Mexico Fixed segment operating revenues for 2014 increased by 1.6% over 2013. Adjusted segment operating revenues increased by 1.3%. Fixed voice revenues for 2014 decreased by 4.5% from 2013, reflecting reductions in national and international long-distance rates and usage, fewer fixed lines and lower interconnection revenues. Fixed data revenues increased by 9.5% over 2013, reflecting an increase in revenues from broadband and corporate network services, principally due to an increase in the subscriber base.

Mexico Fixed segment operating income for 2014 increased by 11.2% from 2013. Adjusted segment operating income increased by 1.4%. Segment operating margin was 20.7% for 2014 and 18.9% for 2013. The increase in segment operating margin for 2014 was principally due to greater cost efficiencies and lower personnel costs, despite increases in costs associated with customer service improvements and network maintenance.

Brazil

Brazil segment operating revenues for 2014 increased by 2.4% from 2013. Adjusted segment operating revenues increased by 7.2% due to increases in mobile and fixed data revenues. Mobile data revenues for 2014 increased by 25.2% and fixed data revenues for 2014 increased by 14.4%, in each case compared to 2013. The increase in mobile data revenues and fixed data revenues primarily reflects an increase in the subscriber base and increased data usage for media and content downloading, as well as greater use of value-added services, such as SMS messaging and web browsing.

Pay TV revenues for 2014 increased by 16.6% over 2013, as a result of a growing subscriber base and an increase in the purchase of additional services such as video-on-demand.

Wireless and fixed voice revenues for 2014 decreased by 10.9% and increased by 0.2%, respectively. The principal factors in the decrease in revenues were the reduction of interconnection rates and reduced long distance and fixed-to-mobile charges. The slight increase in fixed voice revenues is primarily attributable to increased subscribers for fixed-line services offered by the NET Fone brand, partially offset by reduced revenues from local services and increased costs associated with promotions and bundled packages of services offered by NET Fone.

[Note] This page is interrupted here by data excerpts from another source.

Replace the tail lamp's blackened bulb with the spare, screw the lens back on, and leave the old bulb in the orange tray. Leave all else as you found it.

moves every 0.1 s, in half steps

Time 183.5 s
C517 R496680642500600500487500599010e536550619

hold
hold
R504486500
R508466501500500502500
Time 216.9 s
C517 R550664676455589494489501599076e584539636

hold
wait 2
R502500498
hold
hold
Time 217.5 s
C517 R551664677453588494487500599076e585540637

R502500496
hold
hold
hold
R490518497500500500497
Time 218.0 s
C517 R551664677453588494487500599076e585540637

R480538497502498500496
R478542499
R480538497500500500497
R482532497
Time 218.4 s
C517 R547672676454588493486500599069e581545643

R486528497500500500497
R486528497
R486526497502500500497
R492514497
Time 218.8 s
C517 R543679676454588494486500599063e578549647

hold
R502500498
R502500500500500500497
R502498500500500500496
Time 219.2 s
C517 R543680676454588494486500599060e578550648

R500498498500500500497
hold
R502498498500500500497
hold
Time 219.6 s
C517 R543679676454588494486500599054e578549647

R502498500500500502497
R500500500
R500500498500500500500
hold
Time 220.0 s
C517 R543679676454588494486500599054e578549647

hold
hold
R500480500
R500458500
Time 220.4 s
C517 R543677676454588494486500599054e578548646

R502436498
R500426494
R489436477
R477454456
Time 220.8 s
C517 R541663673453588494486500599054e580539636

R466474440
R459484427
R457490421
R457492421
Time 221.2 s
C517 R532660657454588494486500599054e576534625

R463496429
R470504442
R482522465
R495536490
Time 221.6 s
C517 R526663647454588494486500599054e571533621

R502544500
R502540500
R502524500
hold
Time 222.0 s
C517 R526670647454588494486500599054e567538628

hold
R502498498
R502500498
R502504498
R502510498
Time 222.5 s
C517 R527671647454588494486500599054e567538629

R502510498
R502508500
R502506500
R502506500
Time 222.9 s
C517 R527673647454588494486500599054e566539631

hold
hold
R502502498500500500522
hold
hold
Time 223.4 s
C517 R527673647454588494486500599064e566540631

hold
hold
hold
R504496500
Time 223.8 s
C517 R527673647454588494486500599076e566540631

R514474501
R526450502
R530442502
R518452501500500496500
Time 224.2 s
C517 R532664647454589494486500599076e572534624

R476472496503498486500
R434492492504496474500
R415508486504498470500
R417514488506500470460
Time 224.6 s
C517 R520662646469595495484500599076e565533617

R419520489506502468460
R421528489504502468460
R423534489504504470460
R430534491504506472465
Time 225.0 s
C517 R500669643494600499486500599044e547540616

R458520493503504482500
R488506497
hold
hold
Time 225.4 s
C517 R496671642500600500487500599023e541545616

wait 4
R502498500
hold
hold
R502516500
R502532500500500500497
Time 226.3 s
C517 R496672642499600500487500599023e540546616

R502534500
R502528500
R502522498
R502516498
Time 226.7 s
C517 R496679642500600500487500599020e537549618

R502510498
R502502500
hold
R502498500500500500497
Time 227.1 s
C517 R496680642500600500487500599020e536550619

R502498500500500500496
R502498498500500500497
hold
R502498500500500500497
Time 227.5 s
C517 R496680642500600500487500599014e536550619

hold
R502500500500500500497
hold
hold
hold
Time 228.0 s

MOUs for 2014 decreased by 5.5% over 2013. ARPU for 2014 decreased by 6.2% from 2013.

Brazil segment operating income for 2014 increased by 14.1% from 2013. Adjusted segment operating income increased by 23.8%. Segment operating margin was 6.2% for 2014 and 5.6% for 2013. Adjusted segment operating margin was 4.9% for 2014 and 4.2% for 2013. Segment operating income for 2014 was positively affected by increased revenues and operational efficiencies resulting from the merger of three subsidiaries into Claro, partially offset by increased costs associated with network maintenance, leases, electricity and human resources.

Colombia

Colombia segment operating revenues for 2014 increased by 2.4% over 2013. Adjusted segment operating revenues increased by 5.2%. Fixed and mobile data revenues for 2014 increased by 13.3% and 5.8%, respectively, over 2013, primarily due to increased purchase of bundled packages of services, higher demand for data plans and an increase in subscribers for internet services.

Fixed voice revenues increased by 4.2%, while mobile voice revenues decreased by 4.9% for 2014, in each case from 2013. Pay TV revenues for 2014 increased by 13.4% over 2013, reflecting an increase in the use of services such as video-on-demand and an increase in subscribers.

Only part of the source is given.